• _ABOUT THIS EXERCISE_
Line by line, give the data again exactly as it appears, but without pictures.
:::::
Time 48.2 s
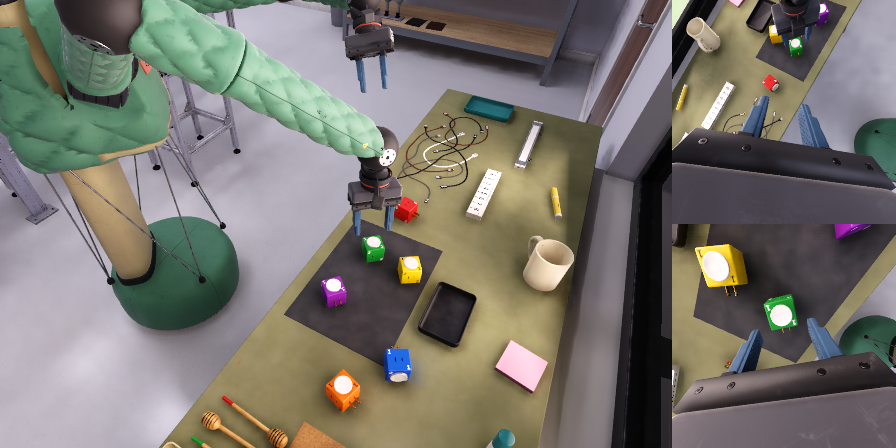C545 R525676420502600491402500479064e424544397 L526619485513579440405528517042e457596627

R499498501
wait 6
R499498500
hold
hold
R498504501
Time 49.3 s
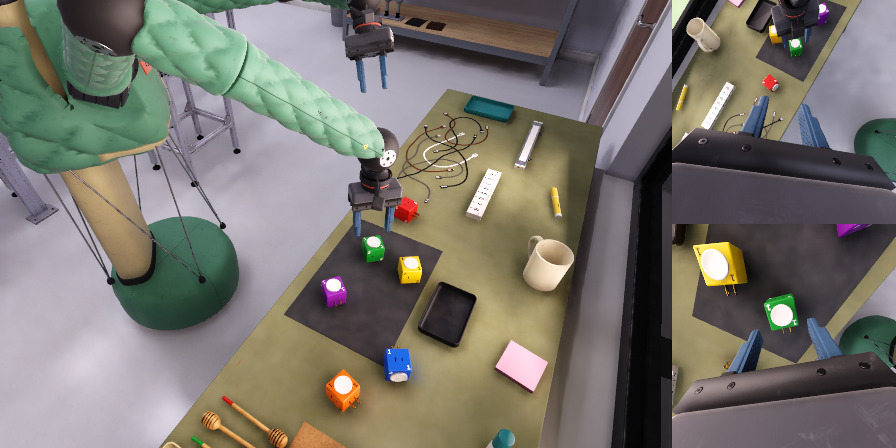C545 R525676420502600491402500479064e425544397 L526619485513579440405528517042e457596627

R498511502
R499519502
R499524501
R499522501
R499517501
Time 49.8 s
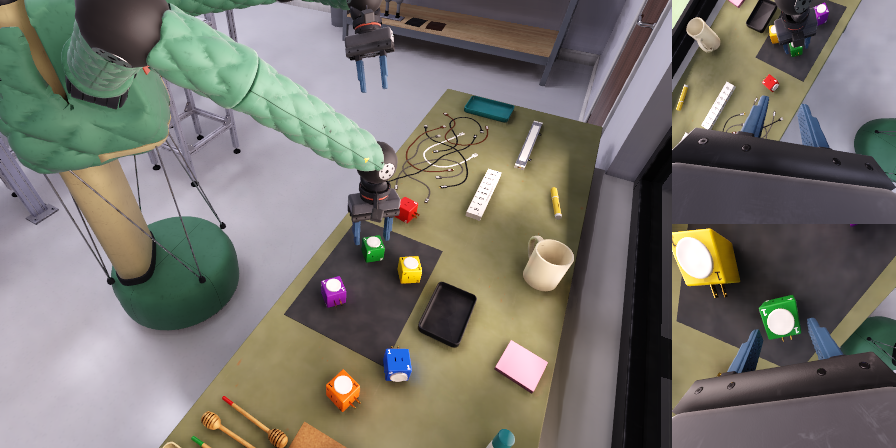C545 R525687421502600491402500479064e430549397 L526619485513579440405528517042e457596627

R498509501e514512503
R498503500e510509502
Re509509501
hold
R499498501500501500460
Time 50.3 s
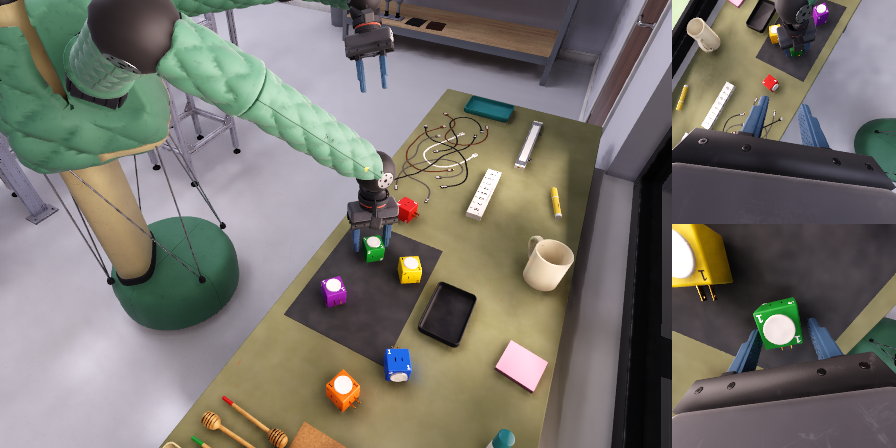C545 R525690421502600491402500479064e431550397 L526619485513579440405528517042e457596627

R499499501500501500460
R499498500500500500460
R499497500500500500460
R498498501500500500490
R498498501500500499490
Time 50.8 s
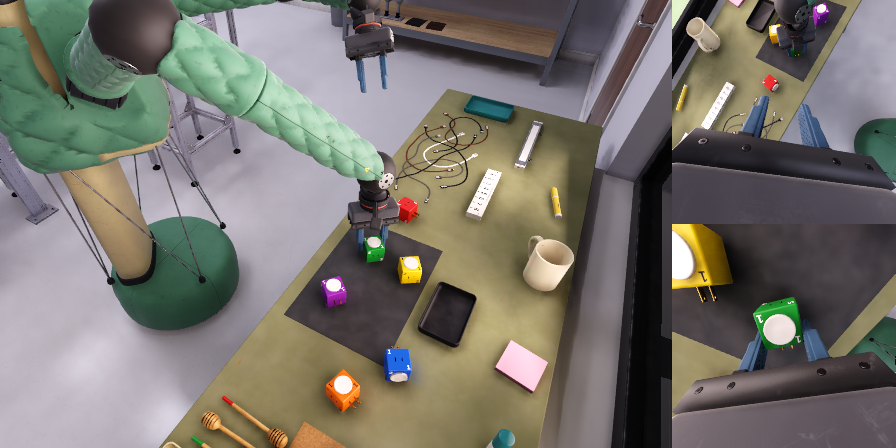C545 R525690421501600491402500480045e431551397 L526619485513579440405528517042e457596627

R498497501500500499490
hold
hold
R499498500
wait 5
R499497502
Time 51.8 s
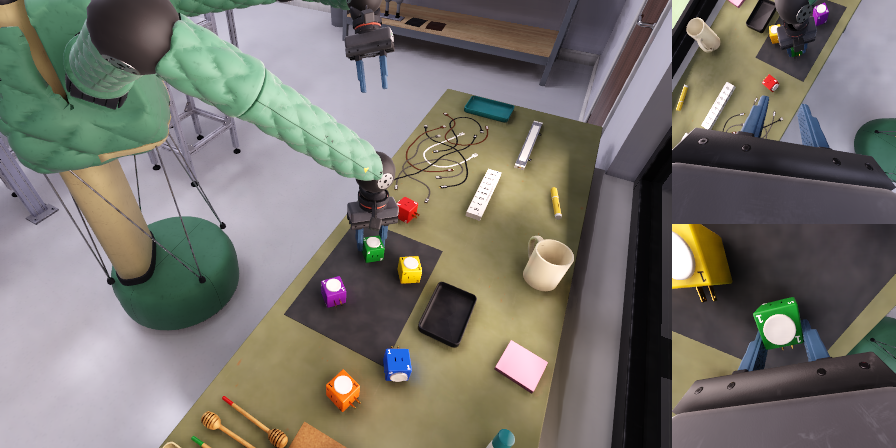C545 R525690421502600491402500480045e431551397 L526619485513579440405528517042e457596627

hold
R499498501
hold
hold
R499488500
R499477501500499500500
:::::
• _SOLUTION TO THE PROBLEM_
Time 48.2 s
C545 R525676420502600491402500479064e424544397 L526619485513579440405528517042e457596627

R499498501
wait 6
R499498500
hold
hold
R498504501
Time 49.3 s
C545 R525676420502600491402500479064e425544397 L526619485513579440405528517042e457596627

R498511502
R499519502
R499524501
R499522501
R499517501
Time 49.8 s
C545 R525687421502600491402500479064e430549397 L526619485513579440405528517042e457596627

R498509501e514512503
R498503500e510509502
Re509509501
hold
R499498501500501500460
Time 50.3 s
C545 R525690421502600491402500479064e431550397 L526619485513579440405528517042e457596627

R499499501500501500460
R499498500500500500460
R499497500500500500460
R498498501500500500490
R498498501500500499490
Time 50.8 s
C545 R525690421501600491402500480045e431551397 L526619485513579440405528517042e457596627

R498497501500500499490
hold
hold
R499498500
wait 5
R499497502
Time 51.8 s
C545 R525690421502600491402500480045e431551397 L526619485513579440405528517042e457596627

hold
R499498501
hold
hold
R499488500
R499477501500499500500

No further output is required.